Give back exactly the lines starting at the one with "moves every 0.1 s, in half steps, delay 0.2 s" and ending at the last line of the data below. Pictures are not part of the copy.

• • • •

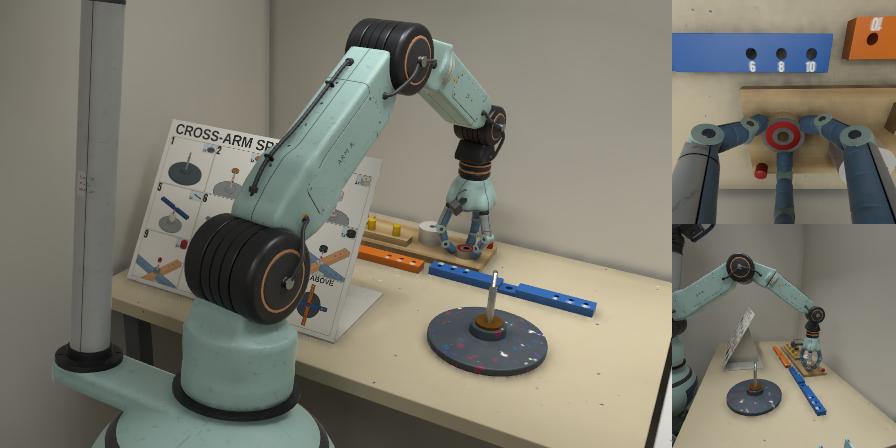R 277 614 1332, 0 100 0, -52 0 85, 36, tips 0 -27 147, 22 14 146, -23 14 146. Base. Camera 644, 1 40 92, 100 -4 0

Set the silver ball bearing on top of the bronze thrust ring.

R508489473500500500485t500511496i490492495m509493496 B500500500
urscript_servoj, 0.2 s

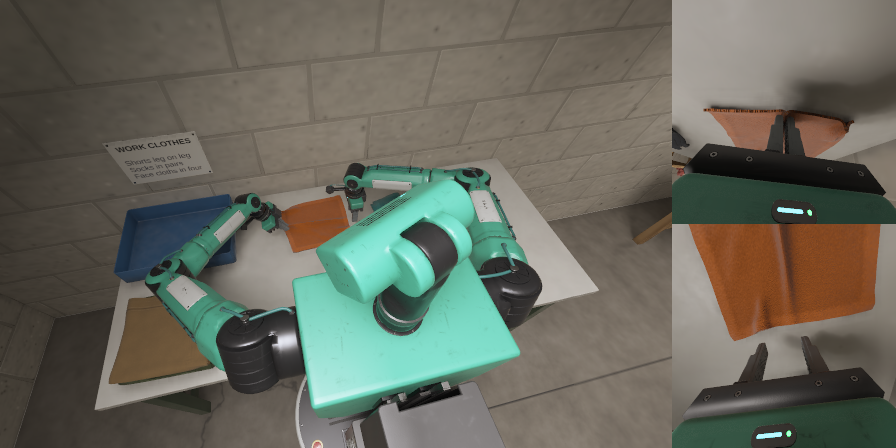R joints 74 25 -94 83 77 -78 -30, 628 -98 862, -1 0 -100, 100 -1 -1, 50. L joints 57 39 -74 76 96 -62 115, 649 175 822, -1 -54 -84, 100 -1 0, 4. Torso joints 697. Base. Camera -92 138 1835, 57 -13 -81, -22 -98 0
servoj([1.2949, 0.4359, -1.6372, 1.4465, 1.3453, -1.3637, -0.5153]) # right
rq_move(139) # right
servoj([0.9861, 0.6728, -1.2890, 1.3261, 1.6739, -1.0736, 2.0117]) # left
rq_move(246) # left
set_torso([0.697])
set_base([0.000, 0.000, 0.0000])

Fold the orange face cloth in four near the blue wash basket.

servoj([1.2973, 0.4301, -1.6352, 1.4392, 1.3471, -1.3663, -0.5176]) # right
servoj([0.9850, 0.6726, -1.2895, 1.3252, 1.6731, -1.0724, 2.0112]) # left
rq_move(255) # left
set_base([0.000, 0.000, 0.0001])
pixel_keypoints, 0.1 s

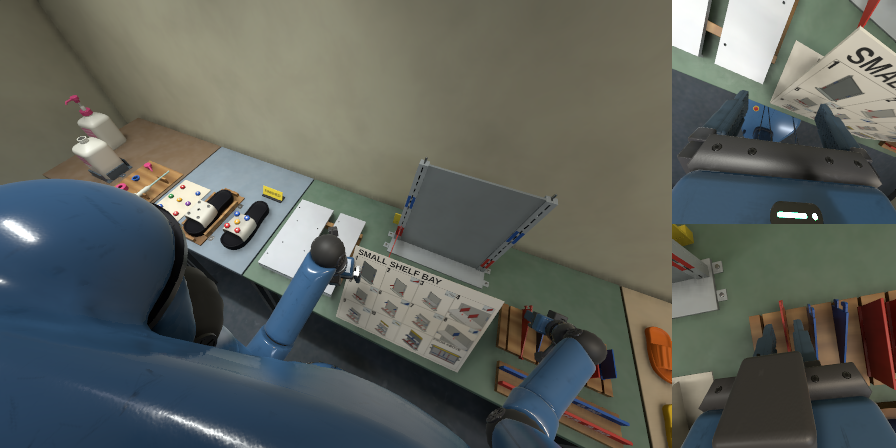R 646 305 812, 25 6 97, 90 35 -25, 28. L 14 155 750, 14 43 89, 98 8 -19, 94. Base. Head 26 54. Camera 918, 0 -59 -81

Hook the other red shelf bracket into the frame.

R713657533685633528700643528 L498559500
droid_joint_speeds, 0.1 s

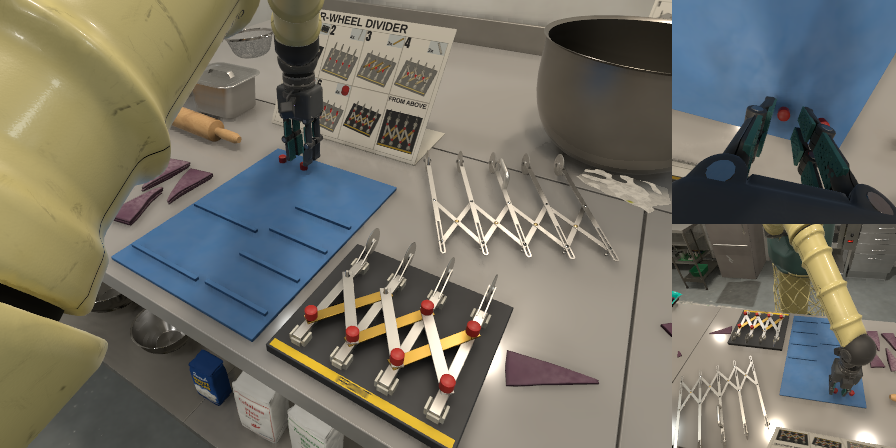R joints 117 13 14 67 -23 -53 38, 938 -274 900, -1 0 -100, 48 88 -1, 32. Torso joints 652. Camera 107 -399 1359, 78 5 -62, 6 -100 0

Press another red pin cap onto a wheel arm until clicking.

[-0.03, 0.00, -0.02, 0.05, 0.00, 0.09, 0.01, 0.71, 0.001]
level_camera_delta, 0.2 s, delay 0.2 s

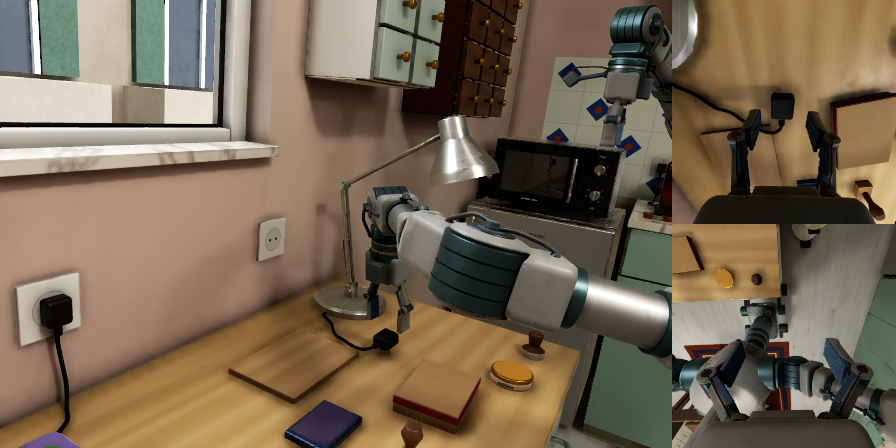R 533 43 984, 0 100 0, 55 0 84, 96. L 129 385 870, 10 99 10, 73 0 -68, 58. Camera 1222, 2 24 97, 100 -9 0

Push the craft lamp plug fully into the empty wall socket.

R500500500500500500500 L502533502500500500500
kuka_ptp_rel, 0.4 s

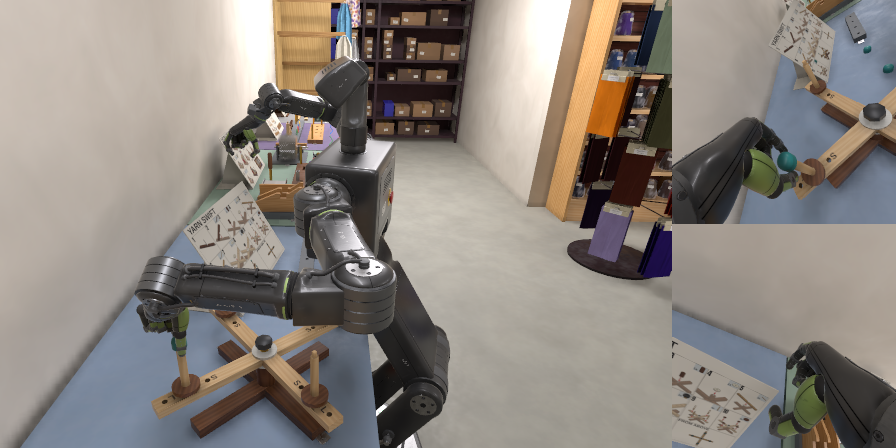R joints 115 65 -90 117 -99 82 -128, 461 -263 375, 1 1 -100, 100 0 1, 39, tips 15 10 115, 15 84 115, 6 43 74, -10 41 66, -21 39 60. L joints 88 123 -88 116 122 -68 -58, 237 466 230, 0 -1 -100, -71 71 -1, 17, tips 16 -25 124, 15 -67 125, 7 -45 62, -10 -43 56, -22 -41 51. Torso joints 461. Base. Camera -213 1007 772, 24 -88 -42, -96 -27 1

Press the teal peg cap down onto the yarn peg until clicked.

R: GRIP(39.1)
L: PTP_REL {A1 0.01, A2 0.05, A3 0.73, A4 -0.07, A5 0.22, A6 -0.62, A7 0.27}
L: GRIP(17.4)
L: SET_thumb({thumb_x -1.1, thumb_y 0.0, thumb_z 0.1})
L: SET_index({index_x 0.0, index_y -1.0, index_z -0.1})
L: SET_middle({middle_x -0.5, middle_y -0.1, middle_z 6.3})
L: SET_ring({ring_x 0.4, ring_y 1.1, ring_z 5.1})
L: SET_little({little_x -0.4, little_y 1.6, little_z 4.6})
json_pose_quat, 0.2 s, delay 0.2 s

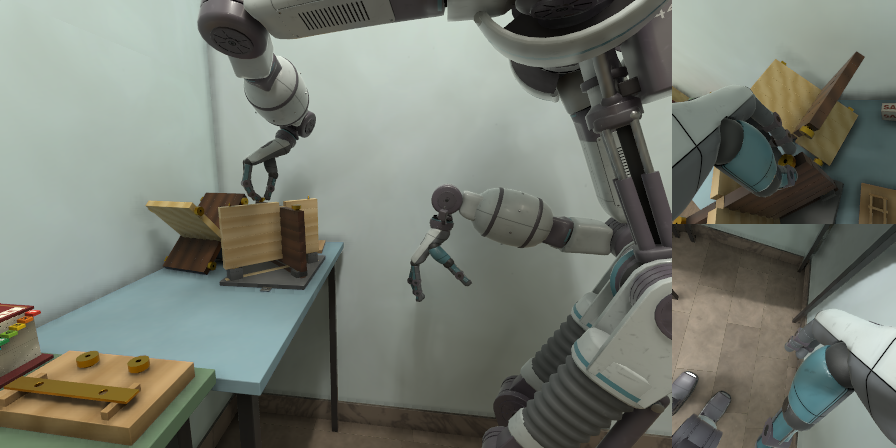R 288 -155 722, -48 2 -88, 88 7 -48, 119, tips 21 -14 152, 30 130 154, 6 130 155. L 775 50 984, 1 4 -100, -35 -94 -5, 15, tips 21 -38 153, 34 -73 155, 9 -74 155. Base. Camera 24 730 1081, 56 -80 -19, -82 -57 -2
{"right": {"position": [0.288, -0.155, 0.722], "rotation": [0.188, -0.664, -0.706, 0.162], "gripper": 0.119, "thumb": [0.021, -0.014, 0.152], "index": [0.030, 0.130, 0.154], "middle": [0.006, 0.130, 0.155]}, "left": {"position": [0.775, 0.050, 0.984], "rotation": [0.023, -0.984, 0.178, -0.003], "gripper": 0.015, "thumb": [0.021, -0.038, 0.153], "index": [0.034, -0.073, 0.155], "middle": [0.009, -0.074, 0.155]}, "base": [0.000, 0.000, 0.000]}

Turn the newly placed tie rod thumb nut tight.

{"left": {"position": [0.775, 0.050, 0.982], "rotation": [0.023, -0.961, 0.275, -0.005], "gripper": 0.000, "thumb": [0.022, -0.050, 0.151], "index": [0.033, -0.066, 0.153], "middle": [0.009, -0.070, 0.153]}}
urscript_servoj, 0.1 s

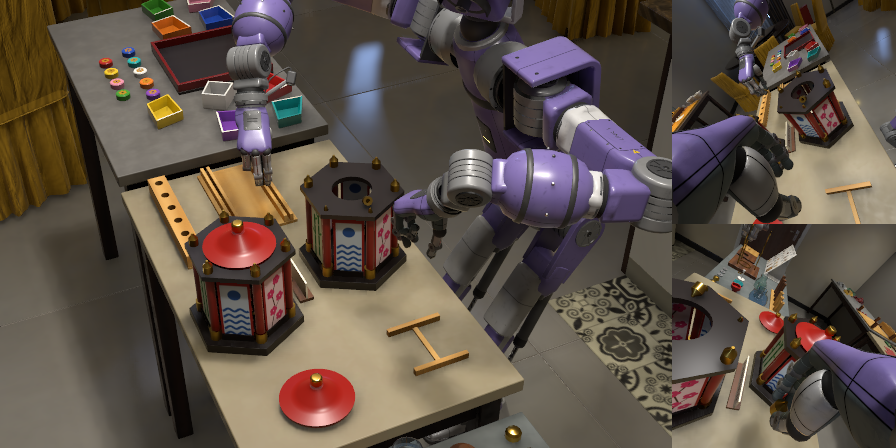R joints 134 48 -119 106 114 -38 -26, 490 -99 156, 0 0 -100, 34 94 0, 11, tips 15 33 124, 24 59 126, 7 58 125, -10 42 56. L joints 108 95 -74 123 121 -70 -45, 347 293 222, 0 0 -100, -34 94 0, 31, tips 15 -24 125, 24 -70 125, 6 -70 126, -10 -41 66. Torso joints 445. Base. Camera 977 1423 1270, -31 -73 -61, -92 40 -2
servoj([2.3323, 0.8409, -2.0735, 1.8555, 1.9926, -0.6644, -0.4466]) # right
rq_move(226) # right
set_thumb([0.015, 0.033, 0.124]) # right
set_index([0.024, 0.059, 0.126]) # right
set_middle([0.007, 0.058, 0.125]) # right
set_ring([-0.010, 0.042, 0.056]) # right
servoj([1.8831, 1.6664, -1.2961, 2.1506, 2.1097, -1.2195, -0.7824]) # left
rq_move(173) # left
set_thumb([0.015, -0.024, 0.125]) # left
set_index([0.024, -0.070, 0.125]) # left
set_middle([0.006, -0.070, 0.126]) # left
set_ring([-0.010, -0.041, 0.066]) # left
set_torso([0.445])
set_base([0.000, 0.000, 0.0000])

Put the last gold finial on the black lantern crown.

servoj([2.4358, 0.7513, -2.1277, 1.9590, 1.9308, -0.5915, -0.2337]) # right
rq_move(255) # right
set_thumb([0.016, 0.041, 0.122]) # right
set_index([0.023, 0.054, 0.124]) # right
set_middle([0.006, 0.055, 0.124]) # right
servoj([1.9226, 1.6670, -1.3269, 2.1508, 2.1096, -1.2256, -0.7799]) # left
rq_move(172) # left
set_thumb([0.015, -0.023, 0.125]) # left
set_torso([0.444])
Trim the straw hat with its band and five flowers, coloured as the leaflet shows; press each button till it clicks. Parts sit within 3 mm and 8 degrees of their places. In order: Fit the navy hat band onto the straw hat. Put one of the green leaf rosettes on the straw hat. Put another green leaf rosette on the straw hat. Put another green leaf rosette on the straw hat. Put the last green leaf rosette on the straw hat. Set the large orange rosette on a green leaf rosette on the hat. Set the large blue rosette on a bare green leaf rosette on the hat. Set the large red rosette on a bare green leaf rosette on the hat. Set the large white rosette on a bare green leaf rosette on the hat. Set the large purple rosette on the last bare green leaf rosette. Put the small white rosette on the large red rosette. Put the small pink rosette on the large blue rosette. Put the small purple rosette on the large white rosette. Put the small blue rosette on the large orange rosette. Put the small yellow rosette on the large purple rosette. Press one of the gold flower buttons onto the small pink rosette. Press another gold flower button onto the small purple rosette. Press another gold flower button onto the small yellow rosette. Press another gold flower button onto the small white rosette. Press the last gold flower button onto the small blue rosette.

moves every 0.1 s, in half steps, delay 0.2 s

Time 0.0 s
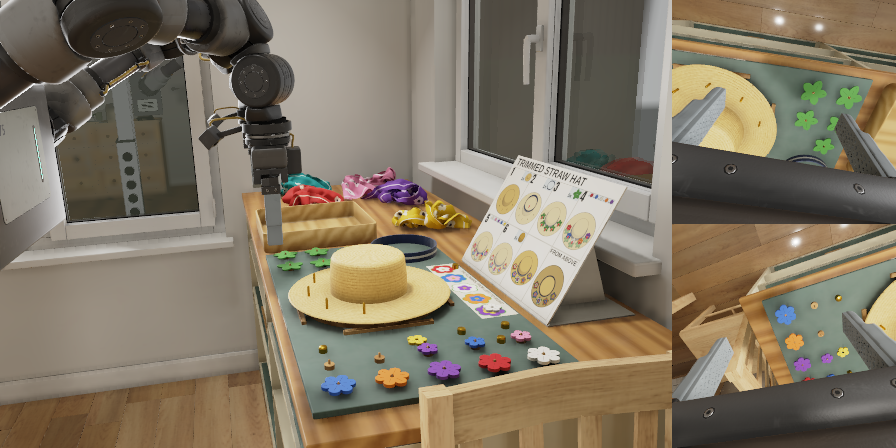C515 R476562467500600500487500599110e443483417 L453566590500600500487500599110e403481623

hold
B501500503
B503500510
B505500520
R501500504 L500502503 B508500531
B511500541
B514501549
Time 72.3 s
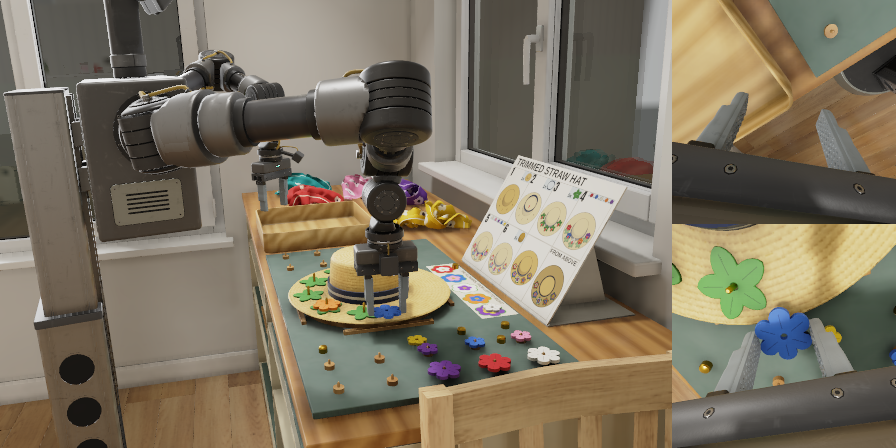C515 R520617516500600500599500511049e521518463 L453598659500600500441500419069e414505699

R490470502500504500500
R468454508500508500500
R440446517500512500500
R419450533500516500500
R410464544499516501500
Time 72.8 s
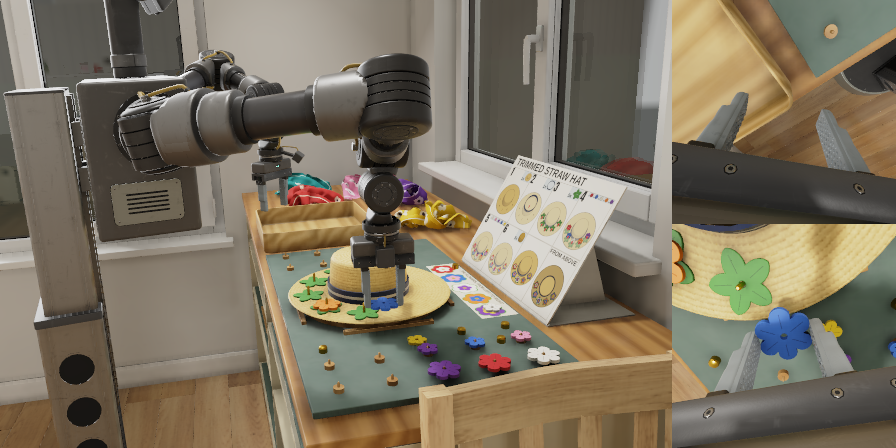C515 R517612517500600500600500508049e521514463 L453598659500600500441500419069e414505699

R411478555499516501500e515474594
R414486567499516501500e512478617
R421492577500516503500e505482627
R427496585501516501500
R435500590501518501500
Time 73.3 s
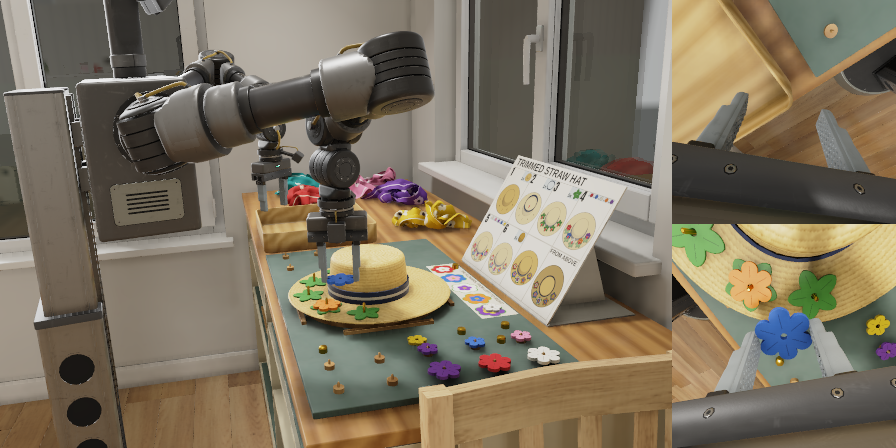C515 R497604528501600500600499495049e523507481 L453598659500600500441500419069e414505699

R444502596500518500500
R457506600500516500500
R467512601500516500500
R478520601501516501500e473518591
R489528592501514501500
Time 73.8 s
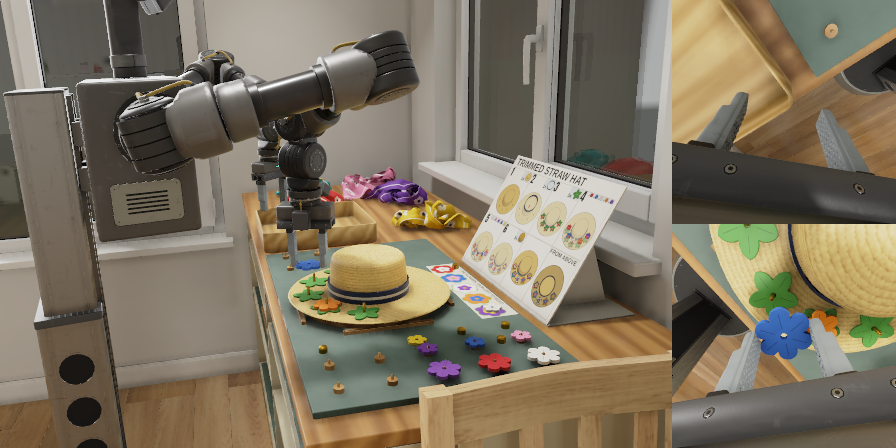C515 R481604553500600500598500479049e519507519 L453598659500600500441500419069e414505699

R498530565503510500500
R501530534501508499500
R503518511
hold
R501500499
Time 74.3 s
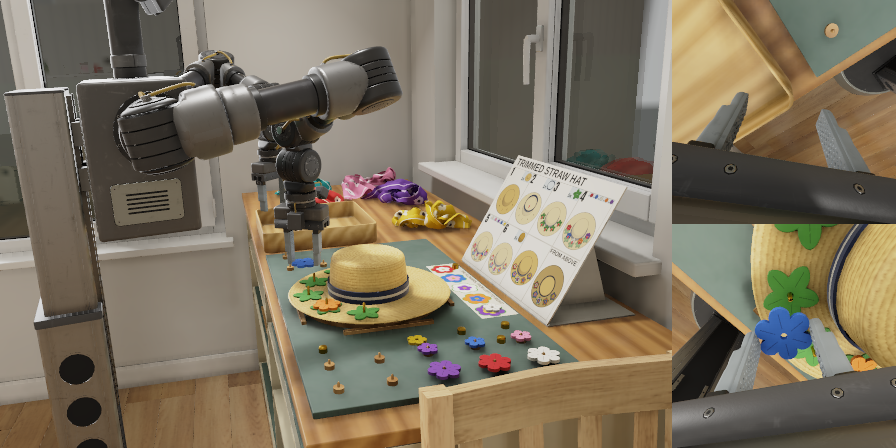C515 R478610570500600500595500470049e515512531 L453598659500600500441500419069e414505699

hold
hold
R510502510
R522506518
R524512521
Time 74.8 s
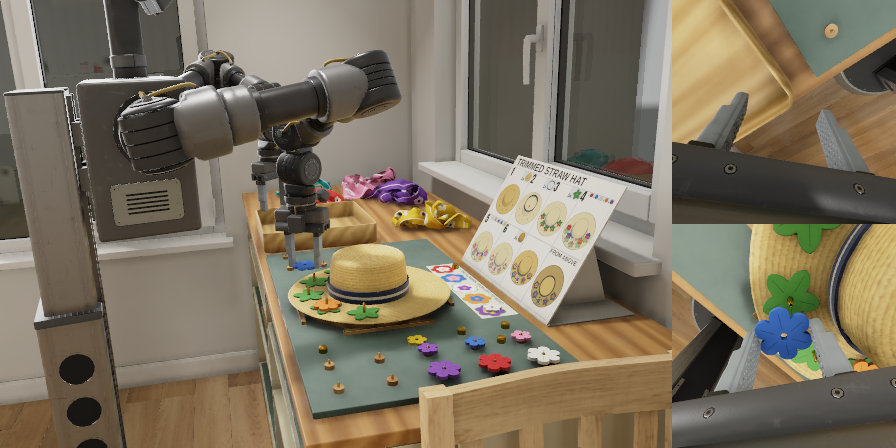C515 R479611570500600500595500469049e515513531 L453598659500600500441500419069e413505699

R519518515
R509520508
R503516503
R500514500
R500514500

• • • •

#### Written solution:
moves every 0.1 s, in half steps, delay 0.2 s

Time 0.0 s
C515 R476562467500600500487500599110e443483417 L453566590500600500487500599110e403481623

hold
B501500503
B503500510
B505500520
R501500504 L500502503 B508500531
B511500541
B514501549
Time 72.3 s
C515 R520617516500600500599500511049e521518463 L453598659500600500441500419069e414505699

R490470502500504500500
R468454508500508500500
R440446517500512500500
R419450533500516500500
R410464544499516501500
Time 72.8 s
C515 R517612517500600500600500508049e521514463 L453598659500600500441500419069e414505699

R411478555499516501500e515474594
R414486567499516501500e512478617
R421492577500516503500e505482627
R427496585501516501500
R435500590501518501500
Time 73.3 s
C515 R497604528501600500600499495049e523507481 L453598659500600500441500419069e414505699

R444502596500518500500
R457506600500516500500
R467512601500516500500
R478520601501516501500e473518591
R489528592501514501500
Time 73.8 s
C515 R481604553500600500598500479049e519507519 L453598659500600500441500419069e414505699

R498530565503510500500
R501530534501508499500
R503518511
hold
R501500499
Time 74.3 s
C515 R478610570500600500595500470049e515512531 L453598659500600500441500419069e414505699

hold
hold
R510502510
R522506518
R524512521
Time 74.8 s
C515 R479611570500600500595500469049e515513531 L453598659500600500441500419069e413505699

R519518515
R509520508
R503516503
R500514500
R500514500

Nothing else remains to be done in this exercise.